Why it happens (likely)
- Some vocal styles are biased toward “warm-up” syllables in the intro.
- Open-ended intros with no explicit first phoneme invite filler.
- Long/soft first lines can get treated like “pre-chorus ambience”.
Primary fix: force the first consonant
Give the model a clean first strike: a hard consonant and clear diction instruction. The first sung sound matters more than a paragraph of rules.
Suppression wording you can reuse
[INTRO — NO VOCAL FILL] [no humming, no la-la, no mm-mm] [first lyric begins immediately on a consonant] [precise diction, crisp consonants] [no ad-lib syllables before line 1]
Structural trick: “cold open” boot line
Add a very short “cold open” line that starts with a consonant and ends quickly. It acts like a clapboard.
LINE 1 (cold open): "Click. Confirm.
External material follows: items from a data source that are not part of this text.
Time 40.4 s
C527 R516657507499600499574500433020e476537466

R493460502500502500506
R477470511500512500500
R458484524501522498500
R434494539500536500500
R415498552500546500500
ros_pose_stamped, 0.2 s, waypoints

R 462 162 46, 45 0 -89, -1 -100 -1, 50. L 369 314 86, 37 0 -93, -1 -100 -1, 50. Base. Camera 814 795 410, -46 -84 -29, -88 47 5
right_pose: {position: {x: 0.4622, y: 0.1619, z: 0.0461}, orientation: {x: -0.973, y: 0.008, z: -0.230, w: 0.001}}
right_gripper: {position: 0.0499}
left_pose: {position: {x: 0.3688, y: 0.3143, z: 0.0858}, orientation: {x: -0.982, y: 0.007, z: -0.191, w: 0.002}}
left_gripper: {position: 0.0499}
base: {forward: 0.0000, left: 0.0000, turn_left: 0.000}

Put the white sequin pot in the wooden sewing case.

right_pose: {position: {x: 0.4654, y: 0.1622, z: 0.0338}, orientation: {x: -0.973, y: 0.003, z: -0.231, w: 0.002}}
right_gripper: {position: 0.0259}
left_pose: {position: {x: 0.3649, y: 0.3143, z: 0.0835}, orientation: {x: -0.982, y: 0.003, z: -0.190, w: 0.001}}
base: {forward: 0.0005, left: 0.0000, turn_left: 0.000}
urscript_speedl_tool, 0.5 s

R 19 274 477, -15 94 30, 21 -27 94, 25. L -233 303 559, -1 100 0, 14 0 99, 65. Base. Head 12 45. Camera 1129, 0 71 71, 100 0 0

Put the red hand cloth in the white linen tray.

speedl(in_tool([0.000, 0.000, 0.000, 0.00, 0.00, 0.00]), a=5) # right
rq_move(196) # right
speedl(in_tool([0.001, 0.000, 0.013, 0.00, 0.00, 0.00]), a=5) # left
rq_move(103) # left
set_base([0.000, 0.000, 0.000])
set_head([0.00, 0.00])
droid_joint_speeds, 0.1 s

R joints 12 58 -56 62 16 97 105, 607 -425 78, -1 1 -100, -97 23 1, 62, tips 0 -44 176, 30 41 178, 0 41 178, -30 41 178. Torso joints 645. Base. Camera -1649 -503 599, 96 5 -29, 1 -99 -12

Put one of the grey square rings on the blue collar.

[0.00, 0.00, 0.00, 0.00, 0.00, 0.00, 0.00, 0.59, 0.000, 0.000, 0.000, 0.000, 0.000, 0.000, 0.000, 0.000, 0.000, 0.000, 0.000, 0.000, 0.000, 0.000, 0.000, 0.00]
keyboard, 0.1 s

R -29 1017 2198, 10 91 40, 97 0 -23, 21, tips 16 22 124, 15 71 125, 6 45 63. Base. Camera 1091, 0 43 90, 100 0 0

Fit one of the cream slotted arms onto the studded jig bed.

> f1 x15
Begin." LINE 2 (normal verse starts): "Now the piano snaps, the snare cuts clean..."
If it still sneaks in
- Shorten the intro section header.
- Increase “precise diction / clear enunciation / no slur” instructions.
- Try changing the first word to start with
T,K,P,B,D. - Replace any leading ellipses or soft vowels with a hard start.
Next experiment
Test whether the model respects suppression better when the first line is a “command” line: short, percussive, and rhythmically tight.